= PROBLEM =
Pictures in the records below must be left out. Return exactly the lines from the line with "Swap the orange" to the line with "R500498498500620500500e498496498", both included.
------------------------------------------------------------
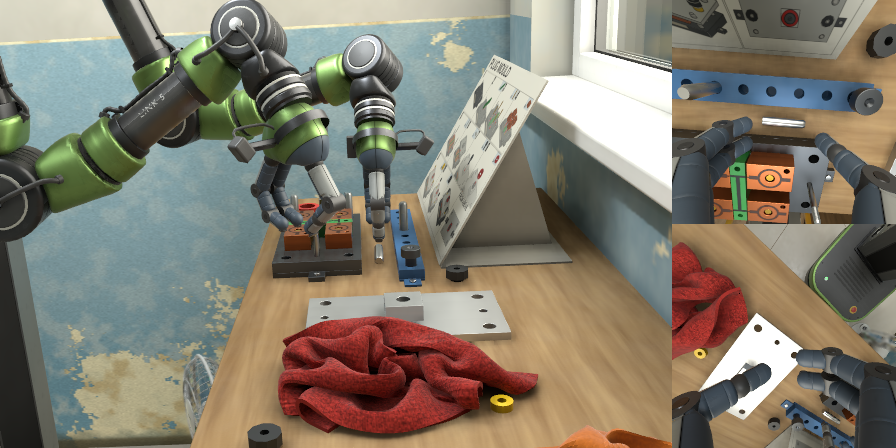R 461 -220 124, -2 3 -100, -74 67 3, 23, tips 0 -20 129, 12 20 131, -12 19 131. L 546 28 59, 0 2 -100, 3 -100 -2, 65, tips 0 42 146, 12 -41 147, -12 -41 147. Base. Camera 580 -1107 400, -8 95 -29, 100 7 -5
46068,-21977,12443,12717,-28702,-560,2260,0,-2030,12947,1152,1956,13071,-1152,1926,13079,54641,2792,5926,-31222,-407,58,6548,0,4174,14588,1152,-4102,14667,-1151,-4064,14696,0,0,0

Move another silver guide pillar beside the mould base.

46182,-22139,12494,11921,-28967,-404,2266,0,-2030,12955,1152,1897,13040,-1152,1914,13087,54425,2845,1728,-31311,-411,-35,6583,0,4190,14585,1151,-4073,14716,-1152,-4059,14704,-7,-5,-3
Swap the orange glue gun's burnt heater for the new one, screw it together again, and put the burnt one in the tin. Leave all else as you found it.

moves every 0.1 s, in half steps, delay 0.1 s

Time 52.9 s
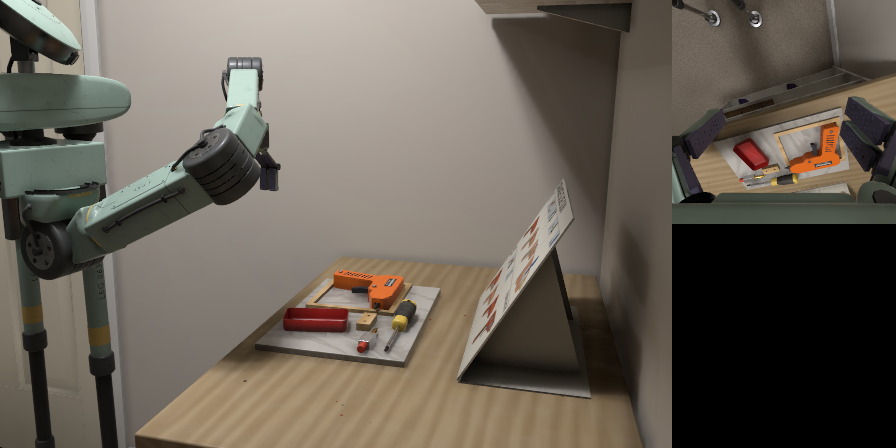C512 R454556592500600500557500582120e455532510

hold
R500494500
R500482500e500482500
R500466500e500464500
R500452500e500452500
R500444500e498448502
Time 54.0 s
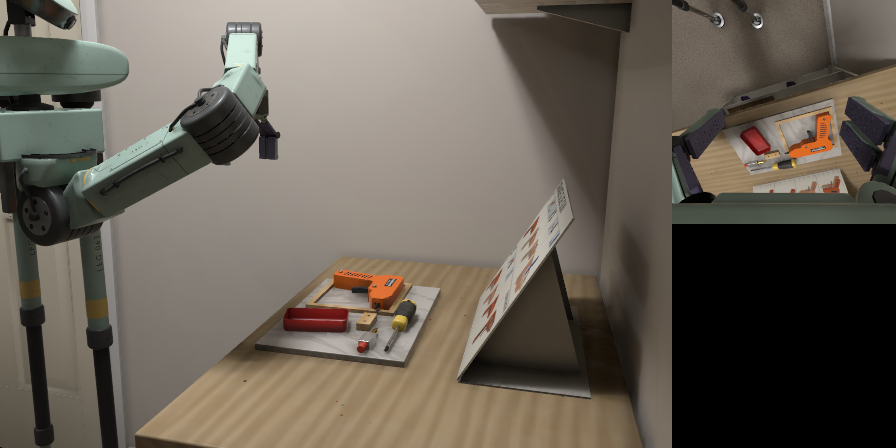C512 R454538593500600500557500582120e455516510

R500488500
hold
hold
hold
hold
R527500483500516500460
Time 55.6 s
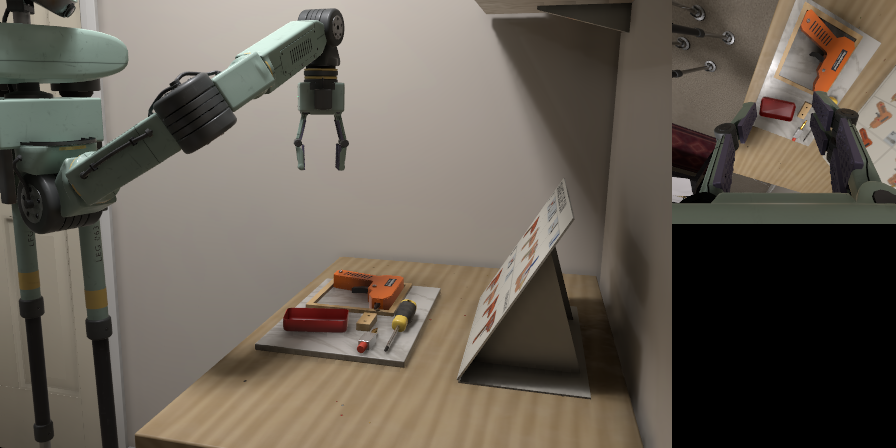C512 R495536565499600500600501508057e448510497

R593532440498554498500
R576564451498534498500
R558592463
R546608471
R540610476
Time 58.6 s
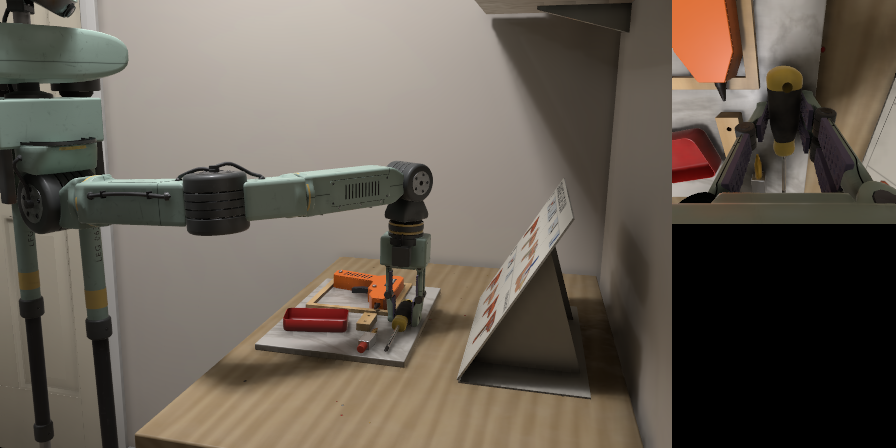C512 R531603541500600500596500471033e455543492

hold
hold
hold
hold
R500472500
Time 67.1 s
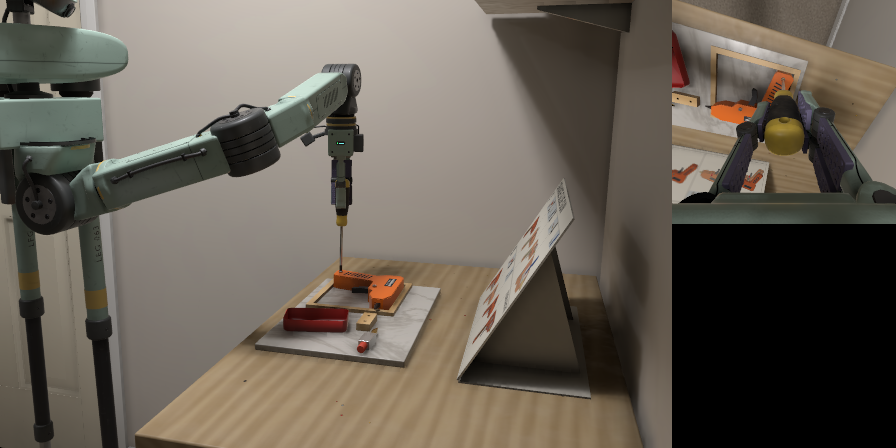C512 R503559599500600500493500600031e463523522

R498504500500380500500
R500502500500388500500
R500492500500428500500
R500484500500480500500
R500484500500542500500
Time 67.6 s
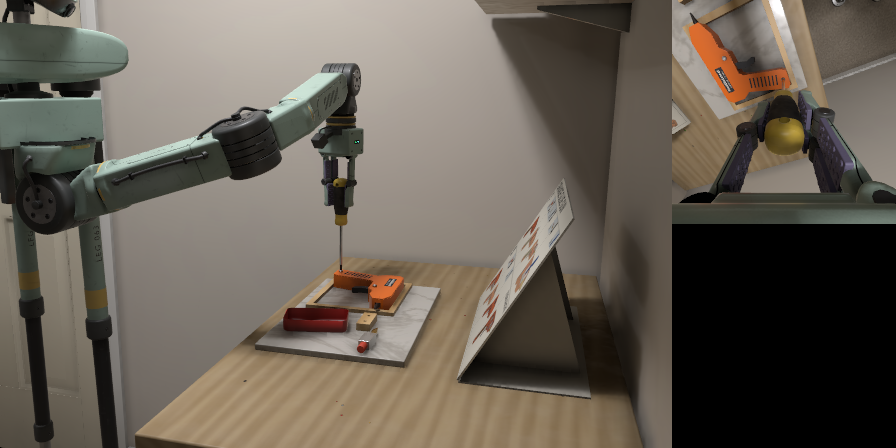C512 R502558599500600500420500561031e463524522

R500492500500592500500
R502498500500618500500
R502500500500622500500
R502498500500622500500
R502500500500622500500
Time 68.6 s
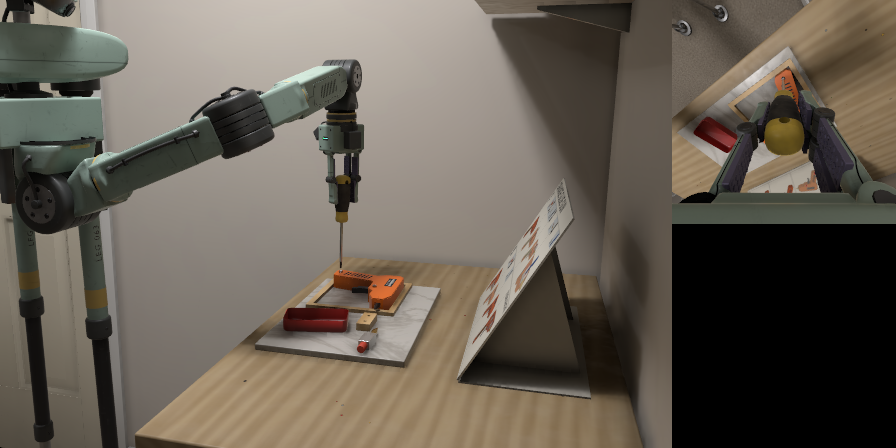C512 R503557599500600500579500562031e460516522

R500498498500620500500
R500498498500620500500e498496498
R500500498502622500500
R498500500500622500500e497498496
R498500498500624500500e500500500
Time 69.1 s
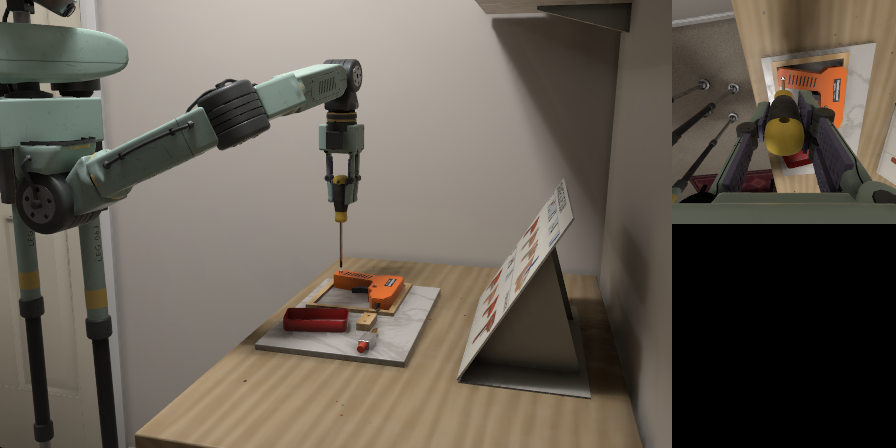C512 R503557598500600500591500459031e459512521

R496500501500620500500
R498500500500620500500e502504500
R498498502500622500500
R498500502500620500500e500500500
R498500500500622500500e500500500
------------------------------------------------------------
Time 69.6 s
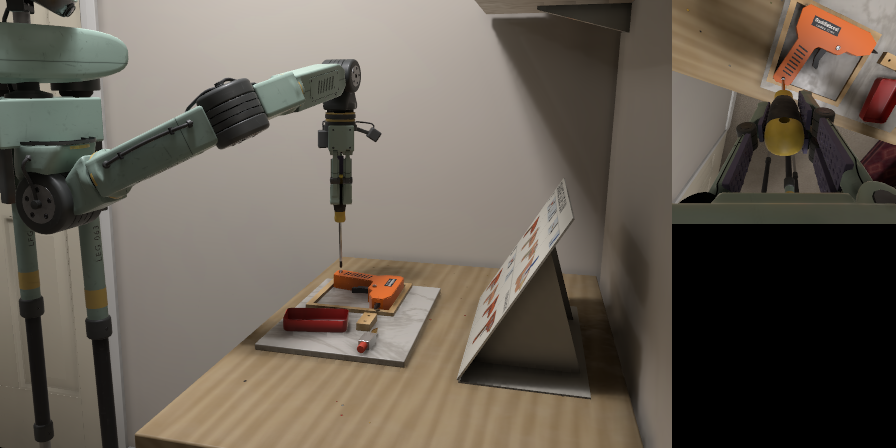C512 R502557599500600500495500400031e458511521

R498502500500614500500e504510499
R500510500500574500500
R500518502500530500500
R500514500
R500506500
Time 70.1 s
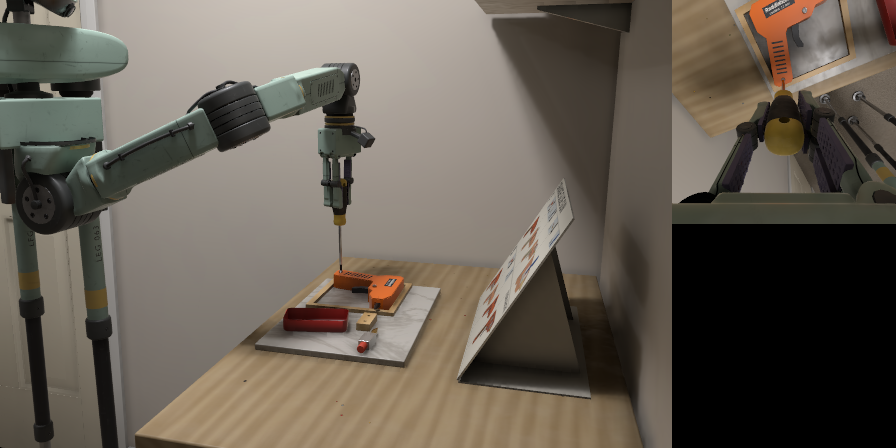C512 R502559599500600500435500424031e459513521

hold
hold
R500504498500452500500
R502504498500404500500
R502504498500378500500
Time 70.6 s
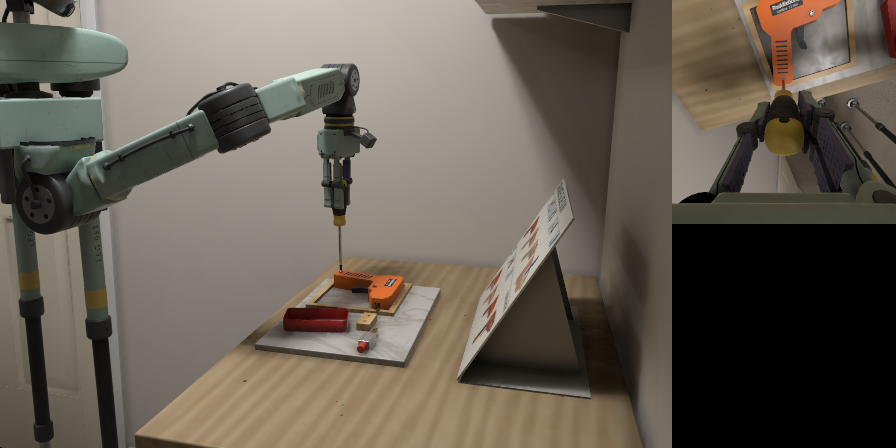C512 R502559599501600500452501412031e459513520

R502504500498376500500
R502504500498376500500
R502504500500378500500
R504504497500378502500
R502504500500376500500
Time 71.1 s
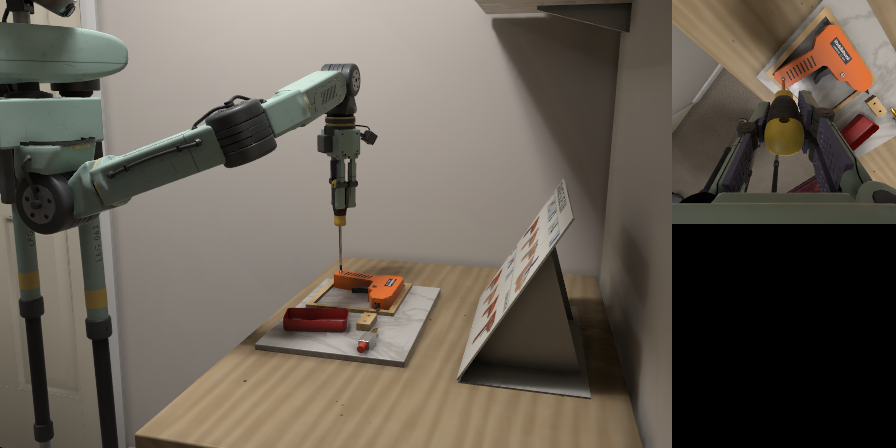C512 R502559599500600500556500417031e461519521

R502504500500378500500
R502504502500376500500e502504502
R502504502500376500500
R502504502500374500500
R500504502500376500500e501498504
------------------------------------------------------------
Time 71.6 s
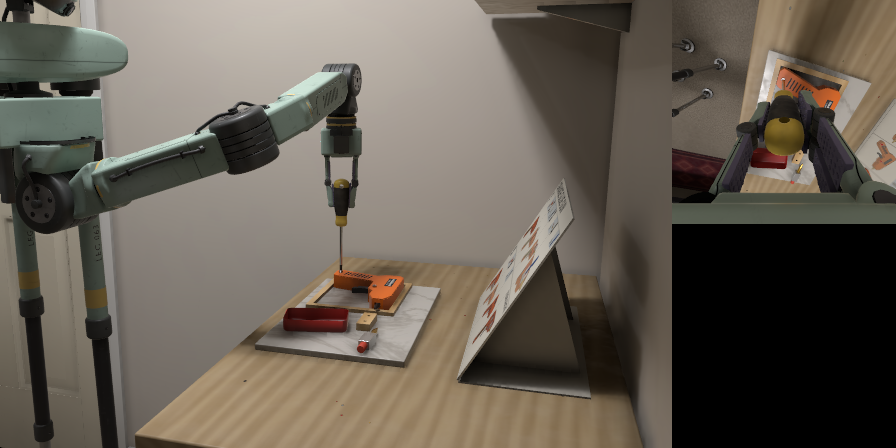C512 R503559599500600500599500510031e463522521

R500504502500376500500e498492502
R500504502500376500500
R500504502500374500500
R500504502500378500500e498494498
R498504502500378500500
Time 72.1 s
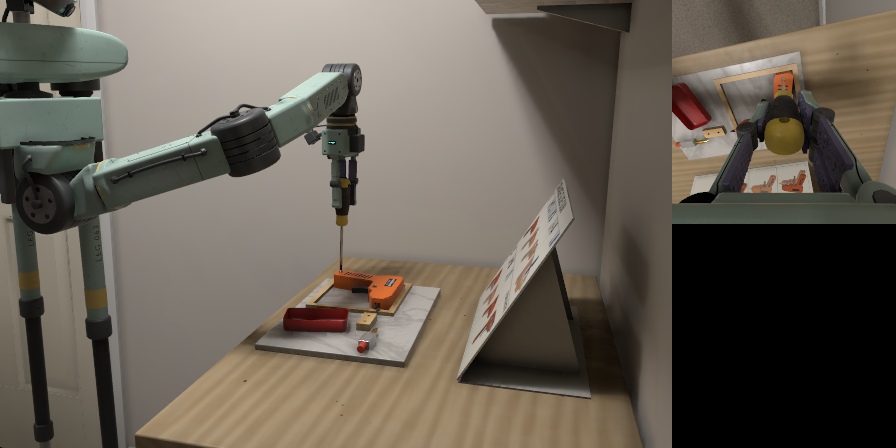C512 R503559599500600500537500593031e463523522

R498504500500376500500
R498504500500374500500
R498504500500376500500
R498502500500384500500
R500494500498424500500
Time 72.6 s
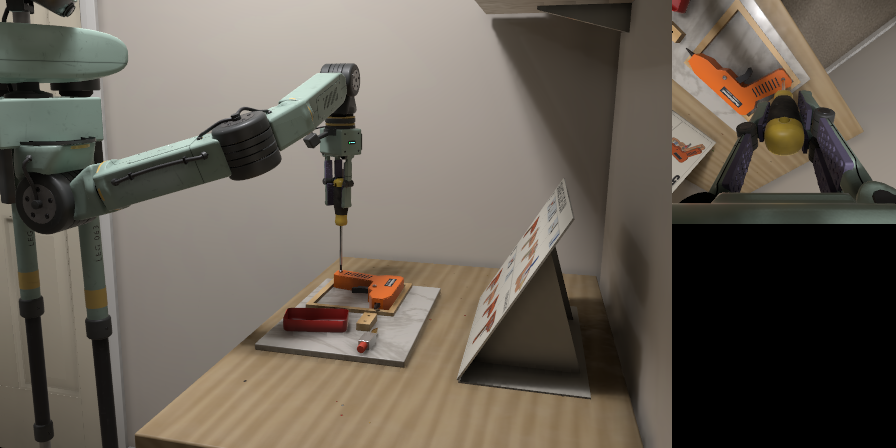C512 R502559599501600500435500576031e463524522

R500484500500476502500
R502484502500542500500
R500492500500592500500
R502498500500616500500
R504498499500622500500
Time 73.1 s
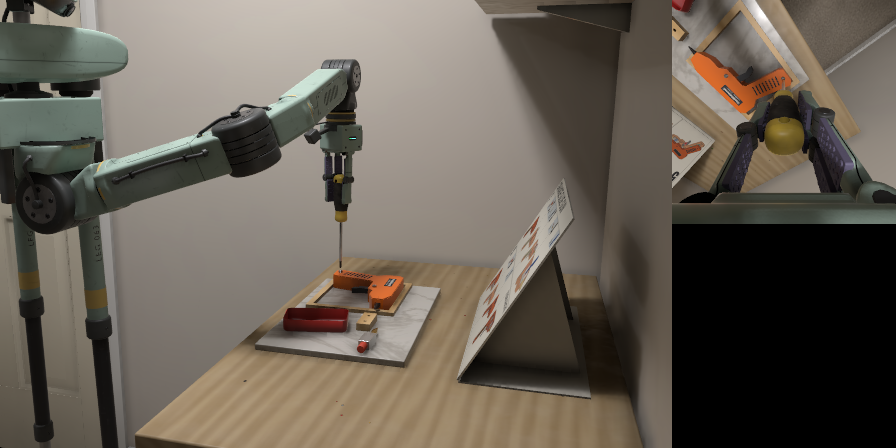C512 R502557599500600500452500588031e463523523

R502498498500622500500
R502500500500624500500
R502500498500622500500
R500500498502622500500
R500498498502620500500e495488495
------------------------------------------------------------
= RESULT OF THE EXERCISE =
Swap the orange glue gun's burnt heater for the new one, screw it together again, and put the burnt one in the tin. Leave all else as you found it.

moves every 0.1 s, in half steps, delay 0.1 s

Time 52.9 s
C512 R454556592500600500557500582120e455532510

hold
R500494500
R500482500e500482500
R500466500e500464500
R500452500e500452500
R500444500e498448502
Time 54.0 s
C512 R454538593500600500557500582120e455516510

R500488500
hold
hold
hold
hold
R527500483500516500460
Time 55.6 s
C512 R495536565499600500600501508057e448510497

R593532440498554498500
R576564451498534498500
R558592463
R546608471
R540610476
Time 58.6 s
C512 R531603541500600500596500471033e455543492

hold
hold
hold
hold
R500472500
Time 67.1 s
C512 R503559599500600500493500600031e463523522

R498504500500380500500
R500502500500388500500
R500492500500428500500
R500484500500480500500
R500484500500542500500
Time 67.6 s
C512 R502558599500600500420500561031e463524522

R500492500500592500500
R502498500500618500500
R502500500500622500500
R502498500500622500500
R502500500500622500500
Time 68.6 s
C512 R503557599500600500579500562031e460516522

R500498498500620500500
R500498498500620500500e498496498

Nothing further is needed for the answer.